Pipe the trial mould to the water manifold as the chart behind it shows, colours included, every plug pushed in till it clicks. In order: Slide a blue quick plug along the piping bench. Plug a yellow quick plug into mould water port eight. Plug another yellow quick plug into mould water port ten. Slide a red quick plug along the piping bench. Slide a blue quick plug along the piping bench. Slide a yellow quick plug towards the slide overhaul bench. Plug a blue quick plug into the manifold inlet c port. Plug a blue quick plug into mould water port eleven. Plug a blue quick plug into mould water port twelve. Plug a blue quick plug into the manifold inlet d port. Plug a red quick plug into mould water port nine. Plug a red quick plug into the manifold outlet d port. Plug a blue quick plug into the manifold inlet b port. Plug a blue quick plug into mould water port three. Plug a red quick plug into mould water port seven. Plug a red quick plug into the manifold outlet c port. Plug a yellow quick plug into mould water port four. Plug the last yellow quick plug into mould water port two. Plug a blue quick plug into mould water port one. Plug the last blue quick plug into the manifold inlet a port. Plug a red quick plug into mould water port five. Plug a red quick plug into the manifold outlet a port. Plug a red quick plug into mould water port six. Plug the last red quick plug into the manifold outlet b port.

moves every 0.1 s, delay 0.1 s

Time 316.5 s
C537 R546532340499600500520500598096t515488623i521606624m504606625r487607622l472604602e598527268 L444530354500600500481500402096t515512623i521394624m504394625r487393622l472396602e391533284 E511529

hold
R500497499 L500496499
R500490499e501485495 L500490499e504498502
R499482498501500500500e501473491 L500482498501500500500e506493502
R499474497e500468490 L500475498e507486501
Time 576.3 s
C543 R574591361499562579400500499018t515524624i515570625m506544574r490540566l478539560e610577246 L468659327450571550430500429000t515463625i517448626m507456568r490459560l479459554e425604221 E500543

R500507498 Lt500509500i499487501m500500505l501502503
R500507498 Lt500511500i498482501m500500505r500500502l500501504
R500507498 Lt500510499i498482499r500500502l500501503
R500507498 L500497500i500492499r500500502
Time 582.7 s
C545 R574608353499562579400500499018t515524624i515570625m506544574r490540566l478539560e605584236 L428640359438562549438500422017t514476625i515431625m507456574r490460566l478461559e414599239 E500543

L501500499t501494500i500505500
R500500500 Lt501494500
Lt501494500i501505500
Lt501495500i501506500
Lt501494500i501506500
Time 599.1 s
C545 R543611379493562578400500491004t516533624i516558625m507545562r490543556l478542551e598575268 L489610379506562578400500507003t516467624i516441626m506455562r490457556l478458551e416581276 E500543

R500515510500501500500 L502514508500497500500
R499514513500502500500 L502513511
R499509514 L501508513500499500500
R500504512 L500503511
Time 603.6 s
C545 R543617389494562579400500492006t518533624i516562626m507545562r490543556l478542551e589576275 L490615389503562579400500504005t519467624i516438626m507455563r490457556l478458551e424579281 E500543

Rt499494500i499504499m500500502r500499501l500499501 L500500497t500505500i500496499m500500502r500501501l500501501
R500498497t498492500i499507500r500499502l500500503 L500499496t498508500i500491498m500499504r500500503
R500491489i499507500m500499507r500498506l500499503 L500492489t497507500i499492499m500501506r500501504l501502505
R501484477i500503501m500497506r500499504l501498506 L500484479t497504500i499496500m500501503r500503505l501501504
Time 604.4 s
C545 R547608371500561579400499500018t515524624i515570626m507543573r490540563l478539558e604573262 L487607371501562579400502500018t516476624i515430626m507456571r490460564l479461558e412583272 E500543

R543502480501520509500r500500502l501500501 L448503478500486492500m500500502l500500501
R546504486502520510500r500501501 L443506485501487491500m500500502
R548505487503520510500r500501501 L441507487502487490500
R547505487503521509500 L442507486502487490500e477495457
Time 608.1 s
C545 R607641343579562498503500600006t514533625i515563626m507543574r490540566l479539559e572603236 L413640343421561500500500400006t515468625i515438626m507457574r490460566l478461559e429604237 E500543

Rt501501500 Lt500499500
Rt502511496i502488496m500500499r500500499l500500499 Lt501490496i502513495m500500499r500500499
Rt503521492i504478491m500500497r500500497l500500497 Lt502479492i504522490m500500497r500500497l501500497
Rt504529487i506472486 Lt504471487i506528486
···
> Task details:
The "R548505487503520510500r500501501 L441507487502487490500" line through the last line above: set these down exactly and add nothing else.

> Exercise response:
R548505487503520510500r500501501 L441507487502487490500
R547505487503521509500 L442507486502487490500e477495457
Time 608.1 s
C545 R607641343579562498503500600006t514533625i515563626m507543574r490540566l479539559e572603236 L413640343421561500500500400006t515468625i515438626m507457574r490460566l478461559e429604237 E500543

Rt501501500 Lt500499500
Rt502511496i502488496m500500499r500500499l500500499 Lt501490496i502513495m500500499r500500499
Rt503521492i504478491m500500497r500500497l500500497 Lt502479492i504522490m500500497r500500497l501500497
Rt504529487i506472486 Lt504471487i506528486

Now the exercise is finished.